Но в своем святом обличении советской действительности, проистекающей из столь же святого гнева за поругание исконных российских святынь, охраняющих дрёму сытого кулацкого благополучия, Клычков идет много дальше. Против обвинения в том, что его реакционная идеалистическая философия утверждает от бога нерушимость общественного порядка на. земле, он выставляет нашему времени, нашей действительности контробвинение. Он обвиняет коммунизм, нашу идеологическую практику в том, что они являются кустарными изделиями, что налицо нет— чего бы вы думали? — нет мировоззрения, нет философской системы. Бедный, бедный марксизм… За что же на него так обрушился Клычков? Причина конечно есть, для Клычкова весьма уважительная: ему необходимо защищать… бога. Дело не маленькое, если вспомнить, что все прошлое и настоящее трактуется Клычковым в его творчестве сквозь мистическо-божественную призму. Чтобы защитить бога, необходимо опорочить нашу антирелигиозную концепцию, нашу антирелигиозную практику. «К отображению в образах искусства прошлого нашей страны, поскольку дело касается его религиозной жизни, едва ли можно подходить с методами и мерками современного атеизма, являющего собой не столько философскую систему, сколько в гораздо большей мере практику антицерковности, сводящейся по большей части к попоедству».
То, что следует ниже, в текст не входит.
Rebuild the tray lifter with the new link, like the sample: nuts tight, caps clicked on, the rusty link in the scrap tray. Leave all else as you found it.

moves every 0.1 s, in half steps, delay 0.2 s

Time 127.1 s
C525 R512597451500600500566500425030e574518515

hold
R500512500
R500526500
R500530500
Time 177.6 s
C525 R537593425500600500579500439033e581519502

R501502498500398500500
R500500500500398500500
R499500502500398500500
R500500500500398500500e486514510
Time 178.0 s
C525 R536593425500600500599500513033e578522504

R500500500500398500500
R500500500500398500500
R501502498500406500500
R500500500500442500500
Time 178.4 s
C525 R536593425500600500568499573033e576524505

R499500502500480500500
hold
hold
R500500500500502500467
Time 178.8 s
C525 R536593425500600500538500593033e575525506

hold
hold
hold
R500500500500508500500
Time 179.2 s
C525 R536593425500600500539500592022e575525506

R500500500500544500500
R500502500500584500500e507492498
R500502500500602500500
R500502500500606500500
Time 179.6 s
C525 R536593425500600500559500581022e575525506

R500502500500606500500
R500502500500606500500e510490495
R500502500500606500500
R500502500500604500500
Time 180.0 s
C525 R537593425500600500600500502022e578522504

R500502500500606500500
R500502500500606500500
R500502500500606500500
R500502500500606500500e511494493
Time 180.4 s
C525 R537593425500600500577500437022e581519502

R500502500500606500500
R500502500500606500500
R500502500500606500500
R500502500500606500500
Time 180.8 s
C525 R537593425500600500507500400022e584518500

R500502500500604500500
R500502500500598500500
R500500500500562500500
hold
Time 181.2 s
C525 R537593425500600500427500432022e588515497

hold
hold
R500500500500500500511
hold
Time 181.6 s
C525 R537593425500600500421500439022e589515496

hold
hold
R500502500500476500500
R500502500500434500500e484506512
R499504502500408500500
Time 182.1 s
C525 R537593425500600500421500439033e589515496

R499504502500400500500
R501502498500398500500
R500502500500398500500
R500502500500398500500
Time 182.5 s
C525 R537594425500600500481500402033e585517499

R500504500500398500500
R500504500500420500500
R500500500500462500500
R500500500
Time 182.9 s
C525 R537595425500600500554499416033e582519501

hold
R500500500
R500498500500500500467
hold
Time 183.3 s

Что же противопоставляет Клычков нашему дешевенькому, философски необоснованному, ну, одним словом… марксистскому богоотрицанию, безбожию? Ясно — что. Ведь исстари известно, сколь помещику и кулаку необходимо борьбу людей, классов между собой заменить душевно переживаемыми вопросами божеского бытия, с допущением богоборчества примерно в том виде, в каком по библии крепкий старик Яков боролся с весьма почитаемым им богом, и происходило это столь ощутимо, что от одной борьбы Яков даже охрометь умудрился (вот где крепкое доказательство существования бога). Вот эту борьбу за бога в своем ответе и противопоставляет Клычков нашему «куцему» безбожию, ту борьбу за бога, за душу, которой он во всех решительно произведениях замазывает борьбу угнетенного человека за свое существование и утверждение на земле. «Во всех мною изданных книгах, — пишет Клычков, — кто не слеп, разглядит отчетливо в них проведенную тему, составляющую одну из главных магистралей, тему богоборчества, чрезвычайно родственную складу и природе русского народа, в области духа очень одаренного и в особливицу беспокойного, как бы на землю пришедшего с одной известной мыслью, с неотступным сокрушением о том, что и „впрямь не перепутаны ли вечные, прекрасные строки о правде, добре и человеческой справедливости здесь у нас, на земле, не перепутаны ли строки в той книге, которая, как верили деды, лежит на высоком облаке в небе, как на подставке, раскрытая перед очами создателя в часы восхода и заката на самой середке“, ибо и в самом-то деле „мир заделывал бог, хорошо не подумав, почему его и пришлось доделывать… чорту!“» («Князь мира»).